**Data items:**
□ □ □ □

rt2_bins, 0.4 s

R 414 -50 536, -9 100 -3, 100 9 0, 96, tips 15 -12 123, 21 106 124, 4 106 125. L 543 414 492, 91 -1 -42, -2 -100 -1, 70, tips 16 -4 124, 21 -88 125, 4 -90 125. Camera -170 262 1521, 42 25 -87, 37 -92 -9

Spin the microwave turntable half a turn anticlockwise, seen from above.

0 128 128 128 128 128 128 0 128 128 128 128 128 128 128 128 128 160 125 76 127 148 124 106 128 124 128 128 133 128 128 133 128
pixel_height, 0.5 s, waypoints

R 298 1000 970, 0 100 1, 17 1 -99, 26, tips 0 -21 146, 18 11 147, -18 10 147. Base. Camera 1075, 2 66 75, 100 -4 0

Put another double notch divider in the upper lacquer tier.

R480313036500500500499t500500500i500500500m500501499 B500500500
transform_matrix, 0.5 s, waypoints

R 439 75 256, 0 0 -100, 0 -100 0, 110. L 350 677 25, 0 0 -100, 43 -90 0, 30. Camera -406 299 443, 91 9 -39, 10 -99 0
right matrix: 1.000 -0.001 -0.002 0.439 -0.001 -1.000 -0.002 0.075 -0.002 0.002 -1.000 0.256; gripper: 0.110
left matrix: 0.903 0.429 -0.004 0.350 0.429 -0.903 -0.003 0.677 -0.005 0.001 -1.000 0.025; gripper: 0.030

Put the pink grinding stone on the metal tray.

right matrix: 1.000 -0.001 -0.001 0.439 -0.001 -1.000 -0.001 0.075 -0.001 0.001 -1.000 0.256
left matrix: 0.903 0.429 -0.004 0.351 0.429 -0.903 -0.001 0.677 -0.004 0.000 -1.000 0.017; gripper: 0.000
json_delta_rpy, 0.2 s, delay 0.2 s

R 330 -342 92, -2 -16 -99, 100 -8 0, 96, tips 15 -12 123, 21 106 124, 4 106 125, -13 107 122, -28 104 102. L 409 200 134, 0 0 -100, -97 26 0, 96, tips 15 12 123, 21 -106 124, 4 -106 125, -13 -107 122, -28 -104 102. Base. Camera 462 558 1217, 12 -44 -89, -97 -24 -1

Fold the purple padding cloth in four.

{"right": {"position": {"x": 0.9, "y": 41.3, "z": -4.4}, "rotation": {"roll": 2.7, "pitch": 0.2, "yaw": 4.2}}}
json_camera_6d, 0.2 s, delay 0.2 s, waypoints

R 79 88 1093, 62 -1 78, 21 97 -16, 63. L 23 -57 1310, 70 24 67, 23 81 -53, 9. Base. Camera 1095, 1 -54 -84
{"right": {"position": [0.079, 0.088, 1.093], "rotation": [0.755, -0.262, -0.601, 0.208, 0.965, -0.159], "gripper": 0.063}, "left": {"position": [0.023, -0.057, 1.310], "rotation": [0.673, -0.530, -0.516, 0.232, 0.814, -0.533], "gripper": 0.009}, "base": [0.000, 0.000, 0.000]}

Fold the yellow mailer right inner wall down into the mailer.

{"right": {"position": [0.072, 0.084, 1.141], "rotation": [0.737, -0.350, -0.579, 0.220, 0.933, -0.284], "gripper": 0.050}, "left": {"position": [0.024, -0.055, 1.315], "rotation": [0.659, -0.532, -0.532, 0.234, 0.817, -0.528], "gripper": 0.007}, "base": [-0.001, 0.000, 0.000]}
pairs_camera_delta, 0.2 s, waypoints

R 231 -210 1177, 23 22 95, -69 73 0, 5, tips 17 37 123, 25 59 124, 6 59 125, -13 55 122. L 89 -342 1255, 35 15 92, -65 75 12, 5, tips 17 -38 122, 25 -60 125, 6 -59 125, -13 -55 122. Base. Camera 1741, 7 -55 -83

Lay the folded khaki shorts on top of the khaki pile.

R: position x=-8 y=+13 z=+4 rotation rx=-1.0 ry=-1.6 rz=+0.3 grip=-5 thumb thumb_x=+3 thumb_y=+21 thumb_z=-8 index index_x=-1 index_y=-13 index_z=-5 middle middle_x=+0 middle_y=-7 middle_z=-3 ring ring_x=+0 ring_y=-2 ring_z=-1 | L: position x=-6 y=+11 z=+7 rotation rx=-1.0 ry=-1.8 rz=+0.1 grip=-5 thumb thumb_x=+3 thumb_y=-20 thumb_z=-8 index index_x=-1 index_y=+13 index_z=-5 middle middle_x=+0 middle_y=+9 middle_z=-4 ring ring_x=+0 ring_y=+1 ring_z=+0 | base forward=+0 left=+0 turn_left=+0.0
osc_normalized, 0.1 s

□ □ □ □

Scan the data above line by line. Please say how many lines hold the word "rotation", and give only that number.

4